Schulten: To get to petascale computing, it took five years of software development. Nobody knew what they were doing, since the computers were not available yet. But today, we are able to scale up to the largest petascale systems, even the GPU-accelerated ones. And now we’re doing the same thing for exascale.

For the first time, we are also power profiling our software algorithms. The problem we have is that we can only optimize what we can measure, and there are no good general-purpose tools available today for measuring how much power your software really uses. So, we developed detectors for power consumption with very high time resolutions — microseconds — for things like ARM chips and GPUs.

Now, we’re beginning to power profile our algorithms and trying to do the same computing at one-tenth or one-hundredth the power consumption. I think, in about four years, these kinds of power-profiled algorithms will be the absolute key that permits the jump to exascale.

What will exascale supercomputers allow computational physicists to undertake that cannot be done with today’s systems?

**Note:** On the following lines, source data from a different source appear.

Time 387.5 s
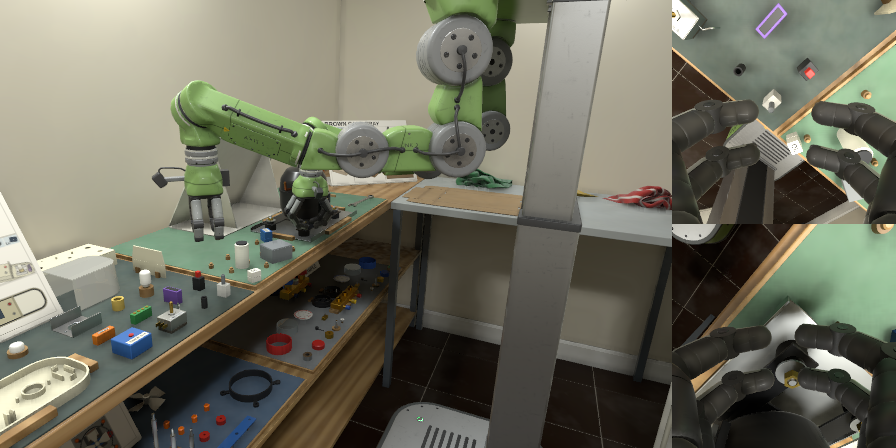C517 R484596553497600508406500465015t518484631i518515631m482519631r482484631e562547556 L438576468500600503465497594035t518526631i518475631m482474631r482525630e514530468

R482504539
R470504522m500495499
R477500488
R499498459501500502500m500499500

Schulten: When I was a young professor, to simulate a single protein required the most powerful and expensive computer available. In those days, it was a Cray. At the moment, we are in a phase in which simulations are getting better and better as more powerful computer becomes available.

We are now studying the macromolecules of thousands of proteins working together. That is a big step that was completely impossible to study before. Today, the work is being done on the biggest petascale computers. With the future exascale one, we will be able to do even more: chemically resolve the details of the cell.

The goal of modern life science is to characterize these biological systems from the atom to the cell. We are now somewhere in the middle. A human cell is around 10 micrometers long, and we can simulate it at a scale of about one-hundredth to one-thousandth of that. To reduce it by a factor of 10 — a factor of 1,000 by volume — we will need a computer 1,000 times as powerful.